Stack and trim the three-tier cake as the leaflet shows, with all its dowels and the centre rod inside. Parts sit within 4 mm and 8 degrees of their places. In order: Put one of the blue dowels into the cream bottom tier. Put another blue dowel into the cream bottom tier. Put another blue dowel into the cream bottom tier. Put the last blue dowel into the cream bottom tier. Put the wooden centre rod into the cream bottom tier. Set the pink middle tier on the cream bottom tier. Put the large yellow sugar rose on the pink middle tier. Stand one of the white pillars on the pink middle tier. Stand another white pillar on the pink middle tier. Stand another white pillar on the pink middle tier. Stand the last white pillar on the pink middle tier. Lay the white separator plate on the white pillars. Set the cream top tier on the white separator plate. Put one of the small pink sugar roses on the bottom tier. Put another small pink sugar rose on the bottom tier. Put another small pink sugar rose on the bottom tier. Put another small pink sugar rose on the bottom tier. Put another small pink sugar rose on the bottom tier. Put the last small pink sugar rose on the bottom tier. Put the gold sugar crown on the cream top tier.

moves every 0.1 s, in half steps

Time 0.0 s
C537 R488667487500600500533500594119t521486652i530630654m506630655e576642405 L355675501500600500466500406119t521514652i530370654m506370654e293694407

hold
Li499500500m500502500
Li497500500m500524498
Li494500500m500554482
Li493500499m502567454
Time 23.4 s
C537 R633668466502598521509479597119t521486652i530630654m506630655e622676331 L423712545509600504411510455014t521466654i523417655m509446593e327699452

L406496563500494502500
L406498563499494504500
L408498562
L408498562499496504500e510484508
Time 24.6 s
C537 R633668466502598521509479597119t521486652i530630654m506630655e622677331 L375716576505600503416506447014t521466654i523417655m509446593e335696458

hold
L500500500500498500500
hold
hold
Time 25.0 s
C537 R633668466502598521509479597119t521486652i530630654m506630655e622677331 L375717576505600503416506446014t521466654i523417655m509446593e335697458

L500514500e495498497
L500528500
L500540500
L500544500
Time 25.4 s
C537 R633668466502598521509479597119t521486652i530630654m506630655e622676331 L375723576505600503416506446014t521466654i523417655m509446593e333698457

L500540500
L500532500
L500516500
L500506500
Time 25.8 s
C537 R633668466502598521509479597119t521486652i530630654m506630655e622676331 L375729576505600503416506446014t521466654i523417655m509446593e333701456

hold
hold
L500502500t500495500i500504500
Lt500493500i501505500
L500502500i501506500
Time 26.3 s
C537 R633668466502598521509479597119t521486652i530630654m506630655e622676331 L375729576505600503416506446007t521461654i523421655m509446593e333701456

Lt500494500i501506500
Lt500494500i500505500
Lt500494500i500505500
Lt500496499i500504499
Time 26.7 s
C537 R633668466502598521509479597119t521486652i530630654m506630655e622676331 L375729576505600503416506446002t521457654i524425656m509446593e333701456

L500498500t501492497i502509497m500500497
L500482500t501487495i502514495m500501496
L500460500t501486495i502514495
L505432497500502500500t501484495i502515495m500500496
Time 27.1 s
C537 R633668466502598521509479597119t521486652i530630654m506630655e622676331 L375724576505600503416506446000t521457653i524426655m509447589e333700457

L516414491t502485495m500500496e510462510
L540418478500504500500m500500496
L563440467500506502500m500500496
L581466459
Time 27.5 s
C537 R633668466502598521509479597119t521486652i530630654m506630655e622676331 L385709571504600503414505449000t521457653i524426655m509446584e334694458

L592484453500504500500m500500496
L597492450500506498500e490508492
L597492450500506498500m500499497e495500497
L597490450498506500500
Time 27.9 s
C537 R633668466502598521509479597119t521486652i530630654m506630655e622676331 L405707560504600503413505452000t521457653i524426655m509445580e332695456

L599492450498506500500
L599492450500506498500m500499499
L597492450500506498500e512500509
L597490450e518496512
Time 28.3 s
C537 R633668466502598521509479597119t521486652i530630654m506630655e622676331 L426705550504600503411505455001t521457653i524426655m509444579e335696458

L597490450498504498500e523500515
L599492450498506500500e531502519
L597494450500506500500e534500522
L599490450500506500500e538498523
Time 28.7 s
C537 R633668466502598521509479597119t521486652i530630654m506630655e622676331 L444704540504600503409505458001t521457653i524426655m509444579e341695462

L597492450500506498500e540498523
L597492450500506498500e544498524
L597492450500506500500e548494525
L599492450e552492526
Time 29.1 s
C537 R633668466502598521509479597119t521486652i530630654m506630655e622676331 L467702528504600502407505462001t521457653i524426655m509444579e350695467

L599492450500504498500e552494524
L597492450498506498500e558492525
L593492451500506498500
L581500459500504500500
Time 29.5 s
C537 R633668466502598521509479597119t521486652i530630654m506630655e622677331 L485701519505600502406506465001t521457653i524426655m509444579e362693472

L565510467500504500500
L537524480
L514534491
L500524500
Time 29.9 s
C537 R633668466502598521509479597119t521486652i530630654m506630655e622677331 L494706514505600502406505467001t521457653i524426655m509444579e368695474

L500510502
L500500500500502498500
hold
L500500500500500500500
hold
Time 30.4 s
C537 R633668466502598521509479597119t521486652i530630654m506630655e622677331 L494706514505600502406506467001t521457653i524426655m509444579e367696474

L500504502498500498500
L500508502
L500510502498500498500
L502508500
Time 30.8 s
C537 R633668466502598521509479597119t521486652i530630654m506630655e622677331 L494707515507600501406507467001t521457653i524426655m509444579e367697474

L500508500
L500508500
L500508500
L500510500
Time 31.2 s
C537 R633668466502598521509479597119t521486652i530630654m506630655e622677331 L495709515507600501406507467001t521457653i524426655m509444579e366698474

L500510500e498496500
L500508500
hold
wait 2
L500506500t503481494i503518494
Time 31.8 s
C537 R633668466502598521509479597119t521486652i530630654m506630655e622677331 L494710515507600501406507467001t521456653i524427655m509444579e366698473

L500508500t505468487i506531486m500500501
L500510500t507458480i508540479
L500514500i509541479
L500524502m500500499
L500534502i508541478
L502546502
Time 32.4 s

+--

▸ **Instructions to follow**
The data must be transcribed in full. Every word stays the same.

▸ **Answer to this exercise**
Stack and trim the three-tier cake as the leaflet shows, with all its dowels and the centre rod inside. Parts sit within 4 mm and 8 degrees of their places. In order: Put one of the blue dowels into the cream bottom tier. Put another blue dowel into the cream bottom tier. Put another blue dowel into the cream bottom tier. Put the last blue dowel into the cream bottom tier. Put the wooden centre rod into the cream bottom tier. Set the pink middle tier on the cream bottom tier. Put the large yellow sugar rose on the pink middle tier. Stand one of the white pillars on the pink middle tier. Stand another white pillar on the pink middle tier. Stand another white pillar on the pink middle tier. Stand the last white pillar on the pink middle tier. Lay the white separator plate on the white pillars. Set the cream top tier on the white separator plate. Put one of the small pink sugar roses on the bottom tier. Put another small pink sugar rose on the bottom tier. Put another small pink sugar rose on the bottom tier. Put another small pink sugar rose on the bottom tier. Put another small pink sugar rose on the bottom tier. Put the last small pink sugar rose on the bottom tier. Put the gold sugar crown on the cream top tier.

moves every 0.1 s, in half steps

Time 0.0 s
C537 R488667487500600500533500594119t521486652i530630654m506630655e576642405 L355675501500600500466500406119t521514652i530370654m506370654e293694407

hold
Li499500500m500502500
Li497500500m500524498
Li494500500m500554482
Li493500499m502567454
Time 23.4 s
C537 R633668466502598521509479597119t521486652i530630654m506630655e622676331 L423712545509600504411510455014t521466654i523417655m509446593e327699452

L406496563500494502500
L406498563499494504500
L408498562
L408498562499496504500e510484508
Time 24.6 s
C537 R633668466502598521509479597119t521486652i530630654m506630655e622677331 L375716576505600503416506447014t521466654i523417655m509446593e335696458

hold
L500500500500498500500
hold
hold
Time 25.0 s
C537 R633668466502598521509479597119t521486652i530630654m506630655e622677331 L375717576505600503416506446014t521466654i523417655m509446593e335697458

L500514500e495498497
L500528500
L500540500
L500544500
Time 25.4 s
C537 R633668466502598521509479597119t521486652i530630654m506630655e622676331 L375723576505600503416506446014t521466654i523417655m509446593e333698457

L500540500
L500532500
L500516500
L500506500
Time 25.8 s
C537 R633668466502598521509479597119t521486652i530630654m506630655e622676331 L375729576505600503416506446014t521466654i523417655m509446593e333701456

hold
hold
L500502500t500495500i500504500
Lt500493500i501505500
L500502500i501506500
Time 26.3 s
C537 R633668466502598521509479597119t521486652i530630654m506630655e622676331 L375729576505600503416506446007t521461654i523421655m509446593e333701456

Lt500494500i501506500
Lt500494500i500505500
Lt500494500i500505500
Lt500496499i500504499
Time 26.7 s
C537 R633668466502598521509479597119t521486652i530630654m506630655e622676331 L375729576505600503416506446002t521457654i524425656m509446593e333701456

L500498500t501492497i502509497m500500497
L500482500t501487495i502514495m500501496
L500460500t501486495i502514495
L505432497500502500500t501484495i502515495m500500496
Time 27.1 s
C537 R633668466502598521509479597119t521486652i530630654m506630655e622676331 L375724576505600503416506446000t521457653i524426655m509447589e333700457

L516414491t502485495m500500496e510462510
L540418478500504500500m500500496
L563440467500506502500m500500496
L581466459
Time 27.5 s
C537 R633668466502598521509479597119t521486652i530630654m506630655e622676331 L385709571504600503414505449000t521457653i524426655m509446584e334694458

L592484453500504500500m500500496
L597492450500506498500e490508492
L597492450500506498500m500499497e495500497
L597490450498506500500
Time 27.9 s
C537 R633668466502598521509479597119t521486652i530630654m506630655e622676331 L405707560504600503413505452000t521457653i524426655m509445580e332695456

L599492450498506500500
L599492450500506498500m500499499
L597492450500506498500e512500509
L597490450e518496512
Time 28.3 s
C537 R633668466502598521509479597119t521486652i530630654m506630655e622676331 L426705550504600503411505455001t521457653i524426655m509444579e335696458

L597490450498504498500e523500515
L599492450498506500500e531502519
L597494450500506500500e534500522
L599490450500506500500e538498523
Time 28.7 s
C537 R633668466502598521509479597119t521486652i530630654m506630655e622676331 L444704540504600503409505458001t521457653i524426655m509444579e341695462

L597492450500506498500e540498523
L597492450500506498500e544498524
L597492450500506500500e548494525
L599492450e552492526
Time 29.1 s
C537 R633668466502598521509479597119t521486652i530630654m506630655e622676331 L467702528504600502407505462001t521457653i524426655m509444579e350695467

L599492450500504498500e552494524
L597492450498506498500e558492525
L593492451500506498500
L581500459500504500500
Time 29.5 s
C537 R633668466502598521509479597119t521486652i530630654m506630655e622677331 L485701519505600502406506465001t521457653i524426655m509444579e362693472

L565510467500504500500
L537524480
L514534491
L500524500
Time 29.9 s
C537 R633668466502598521509479597119t521486652i530630654m506630655e622677331 L494706514505600502406505467001t521457653i524426655m509444579e368695474

L500510502
L500500500500502498500
hold
L500500500500500500500
hold
Time 30.4 s
C537 R633668466502598521509479597119t521486652i530630654m506630655e622677331 L494706514505600502406506467001t521457653i524426655m509444579e367696474

L500504502498500498500
L500508502
L500510502498500498500
L502508500
Time 30.8 s
C537 R633668466502598521509479597119t521486652i530630654m506630655e622677331 L494707515507600501406507467001t521457653i524426655m509444579e367697474

L500508500
L500508500
L500508500
L500510500
Time 31.2 s
C537 R633668466502598521509479597119t521486652i530630654m506630655e622677331 L495709515507600501406507467001t521457653i524426655m509444579e366698474

L500510500e498496500
L500508500
hold
wait 2
L500506500t503481494i503518494
Time 31.8 s
C537 R633668466502598521509479597119t521486652i530630654m506630655e622677331 L494710515507600501406507467001t521456653i524427655m509444579e366698473

L500508500t505468487i506531486m500500501
L500510500t507458480i508540479
L500514500i509541479
L500524502m500500499
L500534502i508541478
L502546502
Time 32.4 s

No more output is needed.